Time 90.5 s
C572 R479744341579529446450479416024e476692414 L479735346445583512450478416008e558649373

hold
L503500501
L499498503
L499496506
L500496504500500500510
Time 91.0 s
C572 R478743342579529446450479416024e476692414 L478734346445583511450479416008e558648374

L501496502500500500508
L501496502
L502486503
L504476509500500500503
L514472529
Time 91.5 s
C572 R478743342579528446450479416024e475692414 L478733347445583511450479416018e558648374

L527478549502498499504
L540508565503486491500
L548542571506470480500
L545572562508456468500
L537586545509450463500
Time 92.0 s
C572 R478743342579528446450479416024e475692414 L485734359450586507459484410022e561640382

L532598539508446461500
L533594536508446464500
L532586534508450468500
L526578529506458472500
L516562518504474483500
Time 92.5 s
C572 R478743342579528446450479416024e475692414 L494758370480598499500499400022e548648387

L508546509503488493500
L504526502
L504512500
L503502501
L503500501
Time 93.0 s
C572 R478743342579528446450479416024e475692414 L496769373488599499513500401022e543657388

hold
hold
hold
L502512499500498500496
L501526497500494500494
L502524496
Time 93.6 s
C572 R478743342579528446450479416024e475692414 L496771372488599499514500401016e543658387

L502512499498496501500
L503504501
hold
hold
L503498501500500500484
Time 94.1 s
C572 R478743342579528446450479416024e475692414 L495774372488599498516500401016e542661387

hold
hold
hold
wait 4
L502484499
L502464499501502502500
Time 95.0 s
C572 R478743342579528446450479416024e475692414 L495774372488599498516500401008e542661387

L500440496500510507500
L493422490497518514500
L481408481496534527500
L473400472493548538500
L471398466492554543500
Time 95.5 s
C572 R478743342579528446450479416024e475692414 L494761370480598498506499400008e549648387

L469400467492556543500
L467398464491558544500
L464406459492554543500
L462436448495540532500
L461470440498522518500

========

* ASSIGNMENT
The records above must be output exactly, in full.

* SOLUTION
Time 90.5 s
C572 R479744341579529446450479416024e476692414 L479735346445583512450478416008e558649373

hold
L503500501
L499498503
L499496506
L500496504500500500510
Time 91.0 s
C572 R478743342579529446450479416024e476692414 L478734346445583511450479416008e558648374

L501496502500500500508
L501496502
L502486503
L504476509500500500503
L514472529
Time 91.5 s
C572 R478743342579528446450479416024e475692414 L478733347445583511450479416018e558648374

L527478549502498499504
L540508565503486491500
L548542571506470480500
L545572562508456468500
L537586545509450463500
Time 92.0 s
C572 R478743342579528446450479416024e475692414 L485734359450586507459484410022e561640382

L532598539508446461500
L533594536508446464500
L532586534508450468500
L526578529506458472500
L516562518504474483500
Time 92.5 s
C572 R478743342579528446450479416024e475692414 L494758370480598499500499400022e548648387

L508546509503488493500
L504526502
L504512500
L503502501
L503500501
Time 93.0 s
C572 R478743342579528446450479416024e475692414 L496769373488599499513500401022e543657388

hold
hold
hold
L502512499500498500496
L501526497500494500494
L502524496
Time 93.6 s
C572 R478743342579528446450479416024e475692414 L496771372488599499514500401016e543658387

L502512499498496501500
L503504501
hold
hold
L503498501500500500484
Time 94.1 s
C572 R478743342579528446450479416024e475692414 L495774372488599498516500401016e542661387

hold
hold
hold
wait 4
L502484499
L502464499501502502500
Time 95.0 s
C572 R478743342579528446450479416024e475692414 L495774372488599498516500401008e542661387

L500440496500510507500
L493422490497518514500
L481408481496534527500
L473400472493548538500
L471398466492554543500
Time 95.5 s
C572 R478743342579528446450479416024e475692414 L494761370480598498506499400008e549648387

L469400467492556543500
L467398464491558544500
L464406459492554543500
L462436448495540532500
L461470440498522518500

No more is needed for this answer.